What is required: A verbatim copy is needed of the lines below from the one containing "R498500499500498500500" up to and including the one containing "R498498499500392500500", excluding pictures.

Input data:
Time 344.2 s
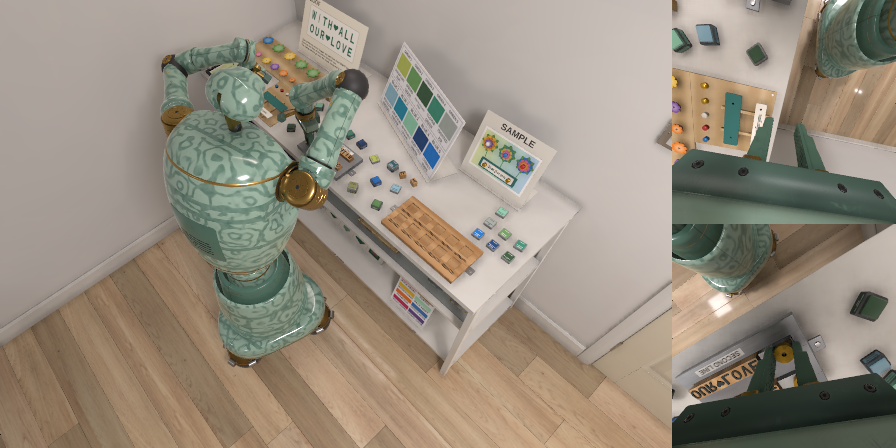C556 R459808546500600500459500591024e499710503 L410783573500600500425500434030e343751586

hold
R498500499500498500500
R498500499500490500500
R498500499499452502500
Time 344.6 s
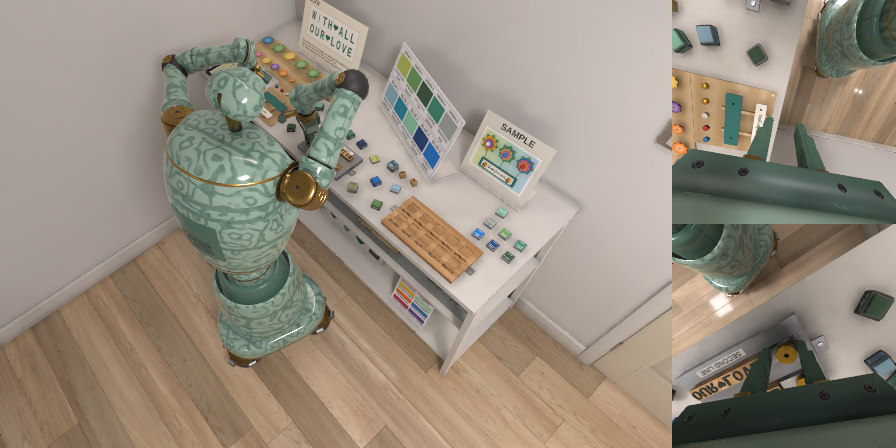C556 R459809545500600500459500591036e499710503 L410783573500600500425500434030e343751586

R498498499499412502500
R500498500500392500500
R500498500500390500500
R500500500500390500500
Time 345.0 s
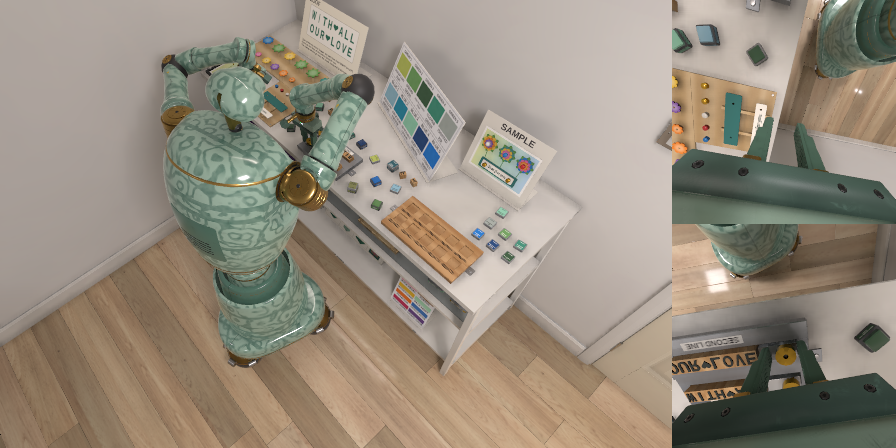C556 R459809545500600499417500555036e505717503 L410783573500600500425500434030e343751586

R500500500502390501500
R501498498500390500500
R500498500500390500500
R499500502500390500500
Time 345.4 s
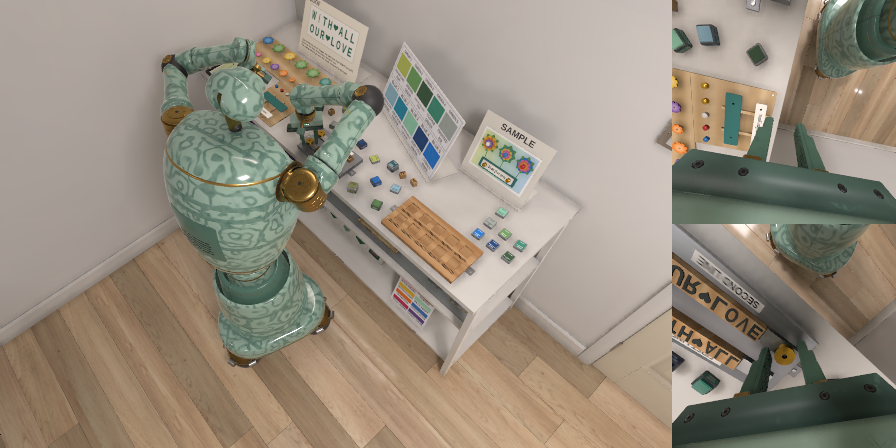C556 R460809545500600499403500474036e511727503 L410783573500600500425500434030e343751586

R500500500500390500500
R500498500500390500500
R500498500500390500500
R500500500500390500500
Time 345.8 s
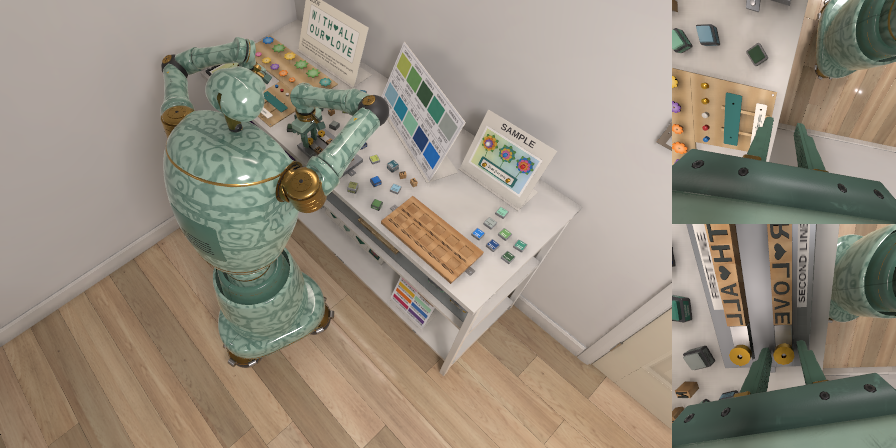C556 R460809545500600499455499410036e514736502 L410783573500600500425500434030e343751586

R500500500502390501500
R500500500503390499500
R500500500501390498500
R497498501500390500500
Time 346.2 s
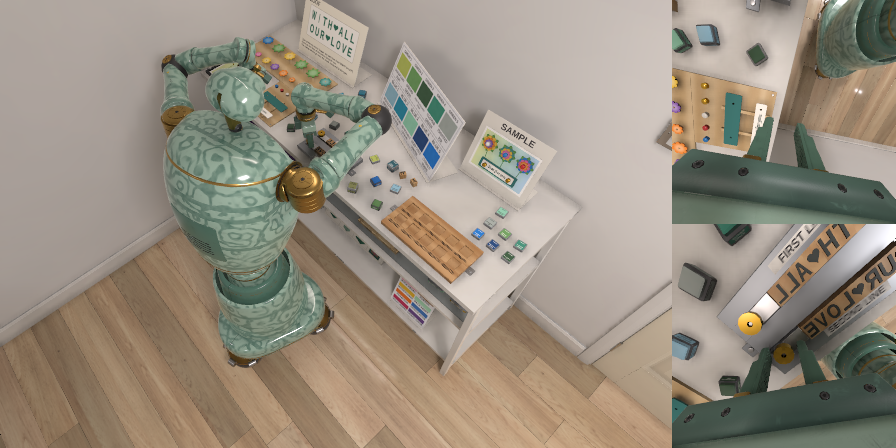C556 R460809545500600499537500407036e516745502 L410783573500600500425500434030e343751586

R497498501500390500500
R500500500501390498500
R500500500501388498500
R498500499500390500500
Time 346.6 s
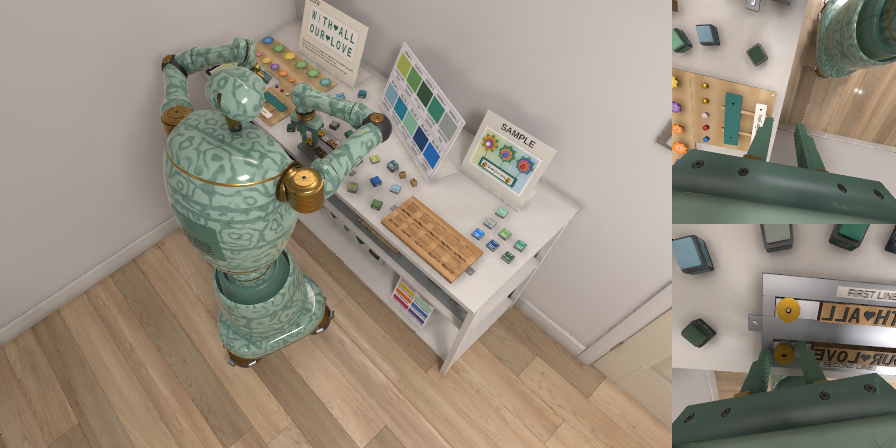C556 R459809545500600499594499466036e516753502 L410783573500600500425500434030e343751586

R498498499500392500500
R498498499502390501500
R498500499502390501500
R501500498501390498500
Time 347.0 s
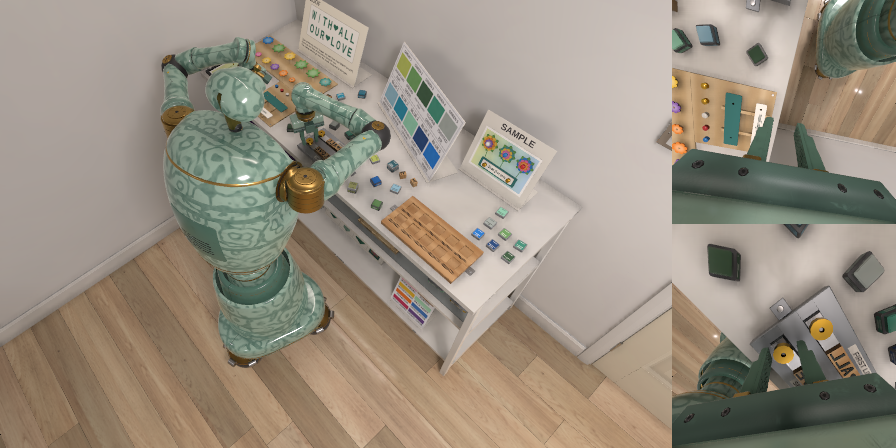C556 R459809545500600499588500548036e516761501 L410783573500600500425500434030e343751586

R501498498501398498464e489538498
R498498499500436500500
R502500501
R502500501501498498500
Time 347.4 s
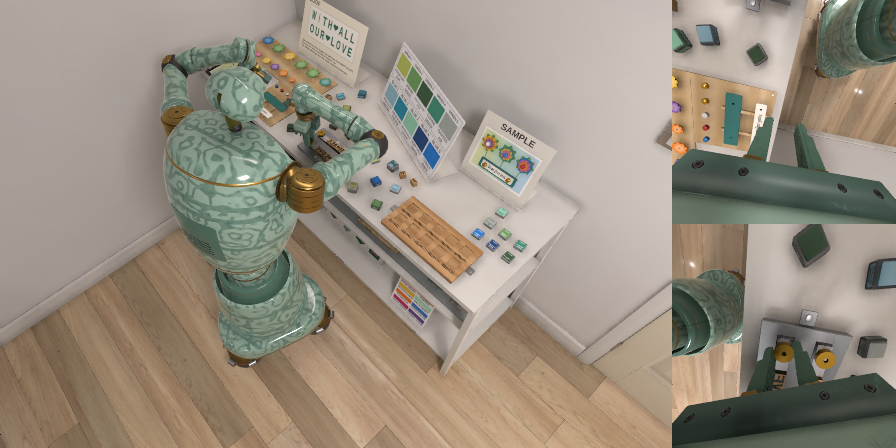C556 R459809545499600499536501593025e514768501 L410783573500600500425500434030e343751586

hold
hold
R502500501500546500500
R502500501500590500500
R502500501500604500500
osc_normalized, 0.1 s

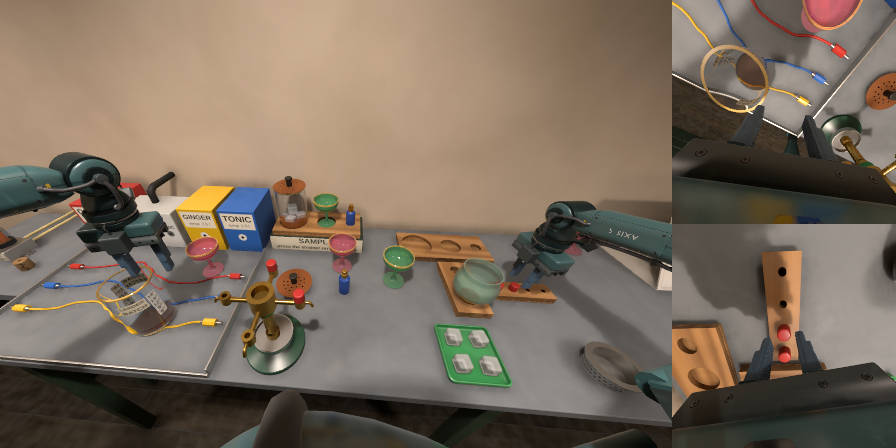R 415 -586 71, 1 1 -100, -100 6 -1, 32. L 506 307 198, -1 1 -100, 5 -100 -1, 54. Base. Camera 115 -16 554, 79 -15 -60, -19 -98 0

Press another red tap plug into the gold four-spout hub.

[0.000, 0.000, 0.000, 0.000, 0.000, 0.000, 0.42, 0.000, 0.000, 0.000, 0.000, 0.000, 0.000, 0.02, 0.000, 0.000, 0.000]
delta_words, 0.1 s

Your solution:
R498500499500498500500
R498500499500490500500
R498500499499452502500
Time 344.6 s
C556 R459809545500600500459500591036e499710503 L410783573500600500425500434030e343751586

R498498499499412502500
R500498500500392500500
R500498500500390500500
R500500500500390500500
Time 345.0 s
C556 R459809545500600499417500555036e505717503 L410783573500600500425500434030e343751586

R500500500502390501500
R501498498500390500500
R500498500500390500500
R499500502500390500500
Time 345.4 s
C556 R460809545500600499403500474036e511727503 L410783573500600500425500434030e343751586

R500500500500390500500
R500498500500390500500
R500498500500390500500
R500500500500390500500
Time 345.8 s
C556 R460809545500600499455499410036e514736502 L410783573500600500425500434030e343751586

R500500500502390501500
R500500500503390499500
R500500500501390498500
R497498501500390500500
Time 346.2 s
C556 R460809545500600499537500407036e516745502 L410783573500600500425500434030e343751586

R497498501500390500500
R500500500501390498500
R500500500501388498500
R498500499500390500500
Time 346.6 s
C556 R459809545500600499594499466036e516753502 L410783573500600500425500434030e343751586

R498498499500392500500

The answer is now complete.